“Only a coincidence?”

“What else could it be? Surely you don’t believe that this carpenter fellow, without even going to the sick boy, drove out the fever? You know that fever victims either get well or die and that once the fever reaches a certain point, it goes one way or the other; it’s either death or a very rapid recovery, and the odds are about the same.” He shrugged his shoulders. “After hearing Chuza’s story the carpenter probably calculated it was time for the fever to break, and he simply gambled on the outcome.” Then he was suddenly serious, his eyes questioning. “Cornelius, don’t tell me you believe the carpenter actually cured the boy?”

“I don’t know, Longinus. But I’ll say this: I don’t disbelieve it. And I do know that the boy is alive and well today.” Cornelius stood up and stretched. “After all, to Chuza and Joanna that’s the important thing. When you see Chuza, you might ask him what he thinks of the Galilean.”

“If that carpenter did cure the boy in the manner you described, Cornelius, then he’s bound to be a god.
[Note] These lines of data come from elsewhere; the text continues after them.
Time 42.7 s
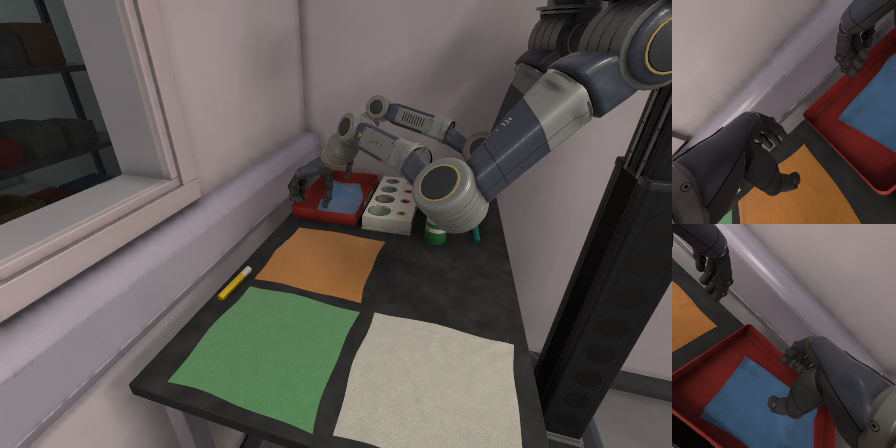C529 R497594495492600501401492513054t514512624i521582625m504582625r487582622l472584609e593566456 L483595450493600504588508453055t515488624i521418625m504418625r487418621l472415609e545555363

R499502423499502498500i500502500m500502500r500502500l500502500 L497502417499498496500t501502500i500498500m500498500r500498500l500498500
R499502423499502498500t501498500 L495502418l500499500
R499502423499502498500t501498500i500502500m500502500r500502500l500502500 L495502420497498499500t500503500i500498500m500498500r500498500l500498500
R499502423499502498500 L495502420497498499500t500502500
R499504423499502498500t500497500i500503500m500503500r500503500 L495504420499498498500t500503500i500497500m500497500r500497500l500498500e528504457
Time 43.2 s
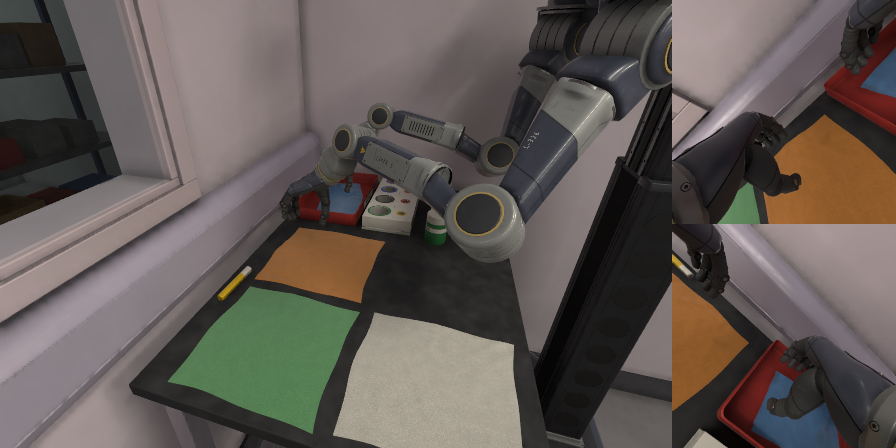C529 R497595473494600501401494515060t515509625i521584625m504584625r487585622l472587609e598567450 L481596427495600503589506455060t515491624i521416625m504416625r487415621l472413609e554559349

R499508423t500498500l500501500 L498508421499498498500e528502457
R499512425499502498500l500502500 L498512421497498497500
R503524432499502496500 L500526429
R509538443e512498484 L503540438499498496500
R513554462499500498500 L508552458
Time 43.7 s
And would a carpenter be a god, and a Galilean carpenter, at that? To me the whole idea is preposterous. But I’m just a Roman soldier; I haven’t been exposed, like you, to these eastern workers of magic.”
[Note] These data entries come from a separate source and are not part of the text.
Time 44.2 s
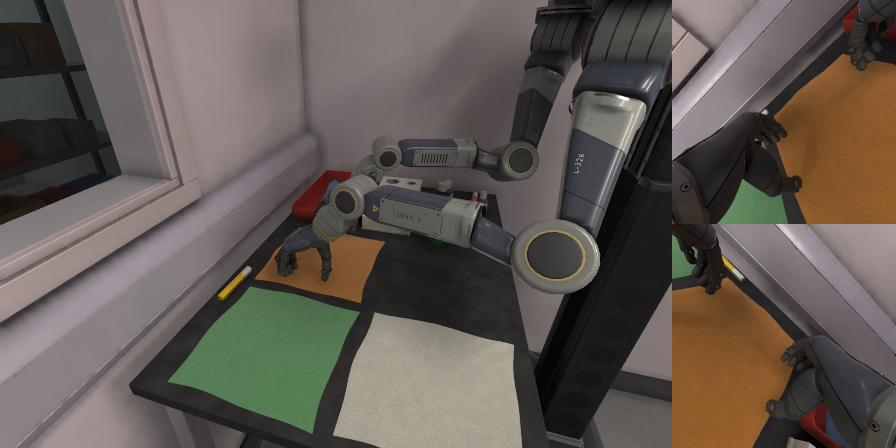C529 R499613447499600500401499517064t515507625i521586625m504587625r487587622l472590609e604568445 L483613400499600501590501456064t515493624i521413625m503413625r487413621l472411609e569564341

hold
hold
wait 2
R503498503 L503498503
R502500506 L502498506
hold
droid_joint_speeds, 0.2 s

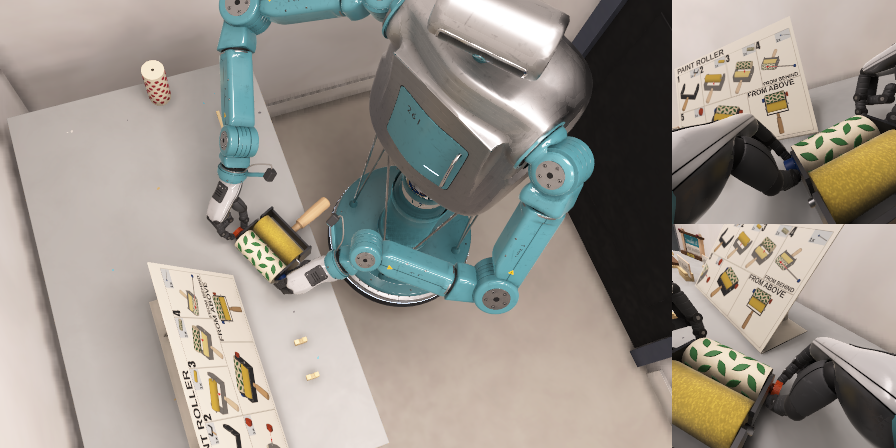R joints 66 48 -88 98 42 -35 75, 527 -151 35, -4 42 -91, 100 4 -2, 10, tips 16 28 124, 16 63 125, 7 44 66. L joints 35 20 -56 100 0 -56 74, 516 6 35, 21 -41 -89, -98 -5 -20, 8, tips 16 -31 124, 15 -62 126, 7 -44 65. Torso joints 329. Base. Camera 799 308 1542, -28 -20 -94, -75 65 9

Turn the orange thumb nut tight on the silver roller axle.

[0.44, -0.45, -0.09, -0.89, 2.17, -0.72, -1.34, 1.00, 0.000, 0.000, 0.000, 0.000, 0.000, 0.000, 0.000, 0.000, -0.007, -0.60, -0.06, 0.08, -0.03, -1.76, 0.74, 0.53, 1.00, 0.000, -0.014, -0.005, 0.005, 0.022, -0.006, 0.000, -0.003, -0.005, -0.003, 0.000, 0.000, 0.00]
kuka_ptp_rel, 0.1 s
“This Jesus is no magician. In fact, he seems reluctant to perform these—what did he call them—‘signs and wonders.’ But the sick and the crippled continually besiege him to heal them, and his sympathies for the unfortunate appear to be boundless.” Cornelius sat down again on the parapet. “Tell me, do you remember that day we were sailing down the Tiber, standing at the ‘Palmyra’s’ rail talking about the various gods, and you said that you could never comprehend a spirit god, something that was nothing, you said, a being without a body?”

“Yes, and I still feel that way.”

“But what about a god that does have a body, a god-man? If a god should have a physical body and be in every physical respect like a man, would that make sense to you? Could you comprehend such a god?”

“By Jove, Cornelius, you’ve been out here with these Jews for much too long. You’ve been listening to too much prattle about their Yahweh. A god without a body, a body that houses a god. Bah! I put no credence in any of these notions. As for that carpenter, I’d say he’s another Wilderness preacher, not as fanatical perhaps, not as desert-parched and smelling of dried sweat as John, but certainly no god—whatever a god is, if there is such a thing, which I most seriously doubt. A carpenter from Nazareth, that hillside cluster of huts! Cornelius, I’ve been to Nazareth, as I’m sure you have. I ask you, would a god choose Nazareth to come from?” He stood up. “Nevertheless, the story you told was entertaining. Maybe to some it would be convincing. To me, though....” He shook his head slowly. Then suddenly a wide grin lighted his grim countenance. “How is it that you and I inevitably get around sooner or later to a discussion of the gods? And where do we invariably end? Nowhere. Talk, that’s all. And talk is all it can ever be, isn’t it? It’s all too nebulous, intangible....”

“But, Longinus, if this all-powerful, all-wise, all-good god that old Pheidias envisioned, this supreme one god, in order to communicate with his earthly creatures”—Cornelius held up his hand to stop Longinus, who had been about to interrupt—“should decide to take the form of a man, an ordinary man....”

“By all the small and great gods,” Longinus did interrupt, “do you think then that he would choose to be a carpenter from Nazareth?”